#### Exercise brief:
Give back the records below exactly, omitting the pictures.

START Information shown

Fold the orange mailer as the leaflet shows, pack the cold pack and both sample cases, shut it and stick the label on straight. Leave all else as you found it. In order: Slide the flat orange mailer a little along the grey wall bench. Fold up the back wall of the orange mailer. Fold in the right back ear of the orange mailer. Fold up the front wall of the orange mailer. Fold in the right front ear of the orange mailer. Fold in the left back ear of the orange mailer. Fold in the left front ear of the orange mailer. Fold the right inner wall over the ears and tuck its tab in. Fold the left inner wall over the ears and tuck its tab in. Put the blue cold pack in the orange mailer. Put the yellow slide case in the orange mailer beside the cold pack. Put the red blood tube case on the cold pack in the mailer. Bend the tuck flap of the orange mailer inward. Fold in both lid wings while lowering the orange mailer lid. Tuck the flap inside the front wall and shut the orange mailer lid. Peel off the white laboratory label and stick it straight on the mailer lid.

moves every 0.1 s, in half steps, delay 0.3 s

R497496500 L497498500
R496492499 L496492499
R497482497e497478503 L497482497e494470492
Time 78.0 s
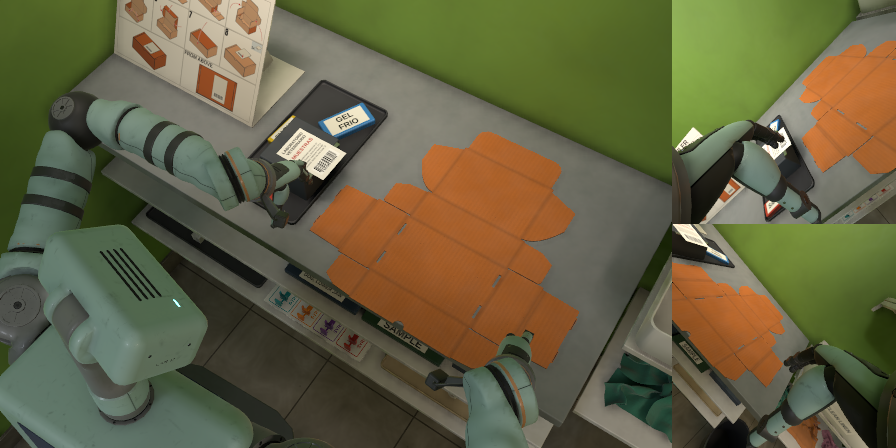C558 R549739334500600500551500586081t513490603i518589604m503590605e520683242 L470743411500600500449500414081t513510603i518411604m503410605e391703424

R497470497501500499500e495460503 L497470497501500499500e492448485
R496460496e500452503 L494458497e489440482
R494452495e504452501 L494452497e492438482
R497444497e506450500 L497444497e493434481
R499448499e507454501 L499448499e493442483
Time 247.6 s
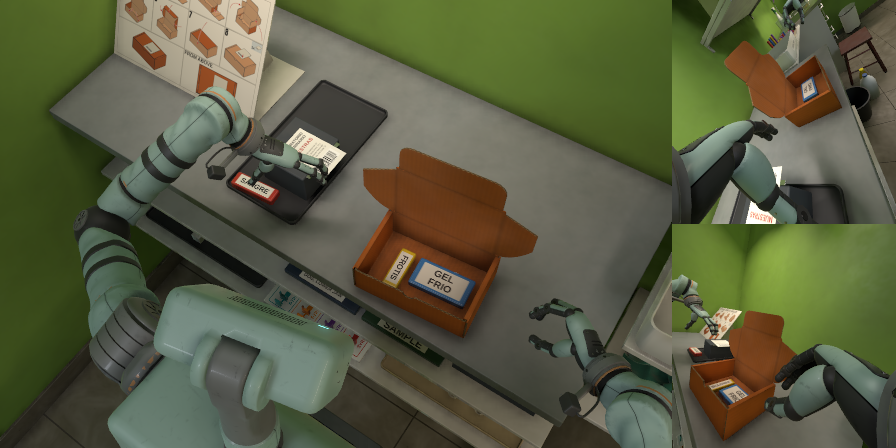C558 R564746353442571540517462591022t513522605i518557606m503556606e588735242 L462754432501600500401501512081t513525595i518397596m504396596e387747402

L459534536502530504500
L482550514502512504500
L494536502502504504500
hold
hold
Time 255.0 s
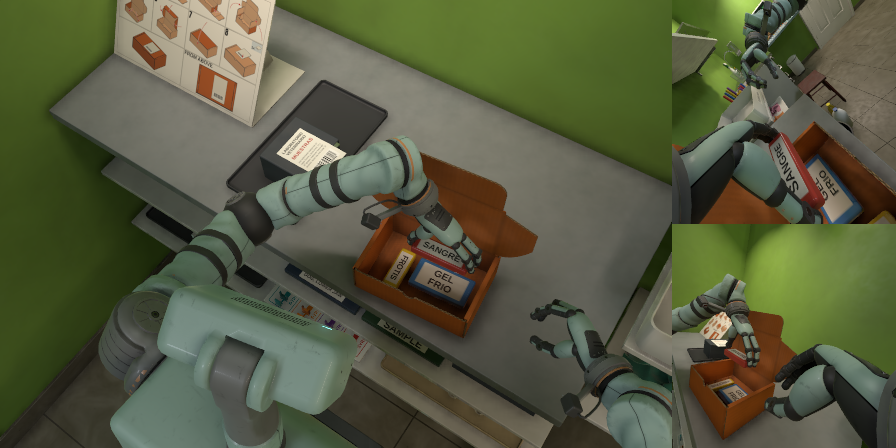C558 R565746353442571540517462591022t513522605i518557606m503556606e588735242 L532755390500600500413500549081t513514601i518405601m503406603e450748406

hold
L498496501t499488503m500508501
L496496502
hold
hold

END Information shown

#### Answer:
Fold the orange mailer as the leaflet shows, pack the cold pack and both sample cases, shut it and stick the label on straight. Leave all else as you found it. In order: Slide the flat orange mailer a little along the grey wall bench. Fold up the back wall of the orange mailer. Fold in the right back ear of the orange mailer. Fold up the front wall of the orange mailer. Fold in the right front ear of the orange mailer. Fold in the left back ear of the orange mailer. Fold in the left front ear of the orange mailer. Fold the right inner wall over the ears and tuck its tab in. Fold the left inner wall over the ears and tuck its tab in. Put the blue cold pack in the orange mailer. Put the yellow slide case in the orange mailer beside the cold pack. Put the red blood tube case on the cold pack in the mailer. Bend the tuck flap of the orange mailer inward. Fold in both lid wings while lowering the orange mailer lid. Tuck the flap inside the front wall and shut the orange mailer lid. Peel off the white laboratory label and stick it straight on the mailer lid.

moves every 0.1 s, in half steps, delay 0.3 s

R497496500 L497498500
R496492499 L496492499
R497482497e497478503 L497482497e494470492
Time 78.0 s
C558 R549739334500600500551500586081t513490603i518589604m503590605e520683242 L470743411500600500449500414081t513510603i518411604m503410605e391703424

R497470497501500499500e495460503 L497470497501500499500e492448485
R496460496e500452503 L494458497e489440482
R494452495e504452501 L494452497e492438482
R497444497e506450500 L497444497e493434481
R499448499e507454501 L499448499e493442483
Time 247.6 s
C558 R564746353442571540517462591022t513522605i518557606m503556606e588735242 L462754432501600500401501512081t513525595i518397596m504396596e387747402

L459534536502530504500
L482550514502512504500
L494536502502504504500
hold
hold
Time 255.0 s
C558 R565746353442571540517462591022t513522605i518557606m503556606e588735242 L532755390500600500413500549081t513514601i518405601m503406603e450748406

hold
L498496501t499488503m500508501
L496496502
hold
hold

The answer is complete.